Vision language models evolved from image captioning systems. Such systems were designed to take images alone, and produce descriptions.
Most image captioning systems used an encoder-decoder architecture, where an encoder summarized images to into feature vectors, which were fed to a decoder to generate the associated description. Early methods, combined handcrafted visual features to encode images, and n-gram or rule-based text templates to generate descriptions.
With the rise of deep learning, neural networks became dominant in image captioning. In 2015, methods emerged that used variations of convolutional neural networks to encode images, and recurrent neural networks to generate the captions. By 2018, transformer networks replaced RNNs in the role of language decoders. Importantly, training of network parameters was based on datasets of image-text pairs, like MS COCO. The scope of applications was also broadened, to include visual question answering, phrase grounding and others.
In 2021, OpenAI's release of CLIP was a major step towards the later evolution of VLMs. Rather than focus on a specific task like image captioning, CLIP is a general-purpose foundation model which can be extended to a broad range of downstream tasks. Importantly, CLIP's components were trained on a vast dataset of 400 million image-text pairs, producing powerful models.
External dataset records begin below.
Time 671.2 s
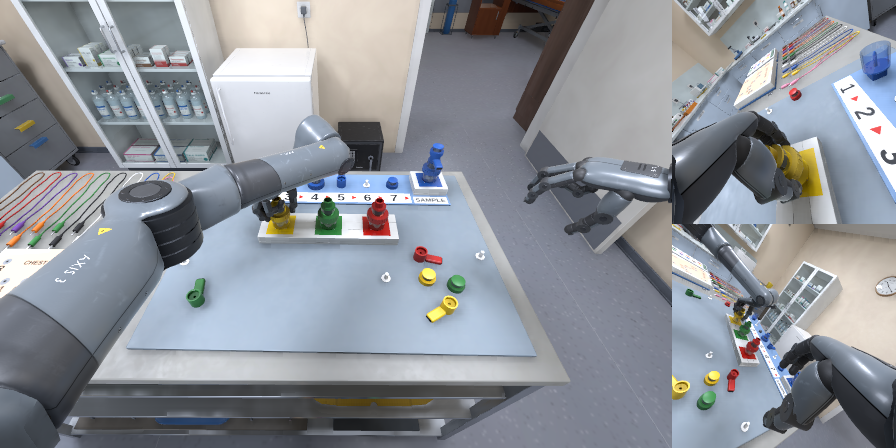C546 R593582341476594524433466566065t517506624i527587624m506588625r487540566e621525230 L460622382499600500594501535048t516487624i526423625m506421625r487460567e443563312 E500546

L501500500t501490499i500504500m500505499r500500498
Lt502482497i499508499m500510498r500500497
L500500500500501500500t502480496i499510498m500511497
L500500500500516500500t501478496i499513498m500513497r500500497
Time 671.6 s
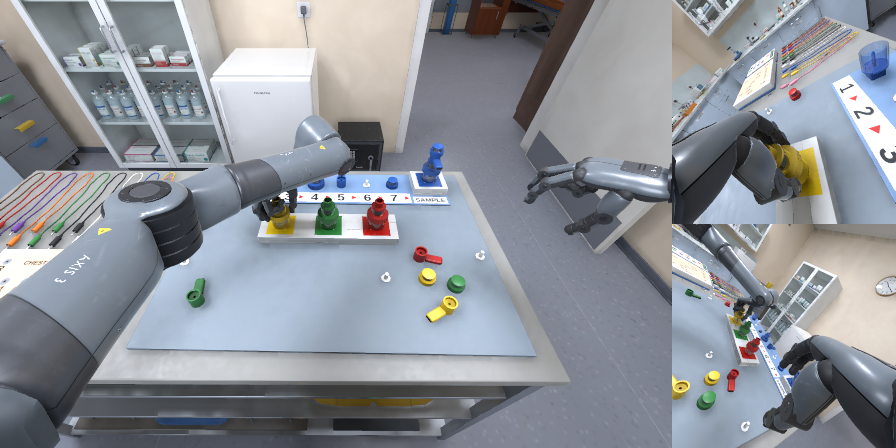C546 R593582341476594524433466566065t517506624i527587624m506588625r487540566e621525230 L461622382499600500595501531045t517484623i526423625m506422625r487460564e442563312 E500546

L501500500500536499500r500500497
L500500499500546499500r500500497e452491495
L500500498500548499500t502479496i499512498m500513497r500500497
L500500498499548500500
CLIP's general-purpose structure also places this powerful capability at the disposal of systems with far smaller computational budgets.
Starting in 2022, a plethora of VLM architectures have been proposed, based on similar design philosophies. These included Google DeepMind's proprietary Flamingo and an open-source variant, LLaVA, SalesForce's InstructBLIP, Microsoft's Kosmos, KAUST's MiniGPT-4 and others. All these merged a separately trained CLIP-like image encoder, an off-the-shelf large language model for text encoding, stitched together using specialized components. The resulting joint system was trained on curated datasets.
The release of GPT-4V in 2023 marked the emergence of highly-impactful commercial applications. This was quickly followed by other systems mentioned above. These applications are substantially more powerful for general-purpose assignments, typically containing substantially more parameters, trained on massive datasets, requiring enormous compute power. Their architectures have not been disclosed.

Architecture

The input to VLMs consists of vision elements and text. The output is typically corresponding text. Generative models, which also generate vision elements, are beyond the scope of this article.
Below is a description of a few representative models, for whom the architecture is known. Commercial VLMs like GPT-4V, whose designs were not publicly disclosed, are likely based on similar concepts.

LLaVA 1.0

LLaVA 1.0 is a simple model which captures some of the main concepts of open-source VLMs. The input to the model is an image and an accompanying textual language instruction.

Language model backbone

Conceptually, the design is built around an off-the-shelf foundation LLM, with components patched on to support the image inputs.
LLaVA borrows the tokenizer and the transformer modules from Vicuna, and uses them to handle the accompanying text. Recall that in a legacy application of Vicuna, the tokenizer converts text into a stream of tokens, which are transferred into the transformer module, which in turn produces a stream response tokens. These are then converted back to text using the tokenizer.

Vision encoding

To this, LLaVA adds two components, to support image inputs:Vision Encoder: This is constructed from an off-the-shelf, separately trained CLIP model from OpenAI. The vision encoder converts the image into an array of embedding vectors, which encode useful information on the image. This information could be used straightforwardly by the LLM. This is because the LLM is designed to receive tokens, which have different dimensions. Furthermore, being an off-the-shelf LLM, Vicuna was not trained to recognize and respond to such information.Projection ': This module links the vision encoder with the LLM. Namely, it is a simple matrix of trainable parameters, which converts the dimensions of the vision encoder outputs, and can also be trained to be useful to the LLM. Its outputs are called image tokens'.
The image tokens are prepended to the text tokens and processed by the LLM exactly as ordinary text tokens, yielding the final response.
A simple hack on CLIP ViT-L/14 vision encoder was used to obtain more effective encoded vectors. As that module is a vision transformer, a straightforward application would have used the class token at the output of its last transformer layer as a single vector output. LLaVA 1.0, however, uses the grid tokens at the output of the previous layer, to produce multiple vector outputs. The grid tokens correspond to spatial patches in these image input and thus capture finer-granularity information.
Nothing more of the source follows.